Mar 6th 2023. Theodore Kypraios (School of Mathematical Sciences, Nottingham). Bayesian nonparametric inference for stochastic infectious disease models

Infectious disease transmission models require assumptions about how the pathogen spreads between individuals. These assumptions may be somewhat arbitrary, particularly when it comes to describing how transmission varies between individuals of different types or in different locations and may in turn lead to incorrect conclusions or policy decisions.
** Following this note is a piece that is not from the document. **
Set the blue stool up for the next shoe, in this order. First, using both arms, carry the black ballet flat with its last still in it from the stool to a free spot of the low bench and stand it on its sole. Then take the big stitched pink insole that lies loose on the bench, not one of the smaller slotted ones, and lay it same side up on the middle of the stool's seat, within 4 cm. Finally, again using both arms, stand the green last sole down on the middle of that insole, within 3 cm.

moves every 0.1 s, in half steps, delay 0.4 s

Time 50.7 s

In this talk, we will present a novel and general Bayesian nonparametric framework for transmission modelling which removes the need to make such specific assumptions with regards to the infection process. We use multi-output Gaussian process prior distributions to model different infection rates in populations containing multiple types of individuals. Further challenges arise because the transmission process itself is unobserved, and large outbreaks can be computationally demanding to analyse. We address these issues by data augmentation and a suitable efficient approximation method. Simulation studies using synthetic data demonstrate that our framework gives accurate results. Finally, we use our methods to enhance our understanding of the transmission mechanisms of the 2001 UK Foot and Mouth Disease outbreak.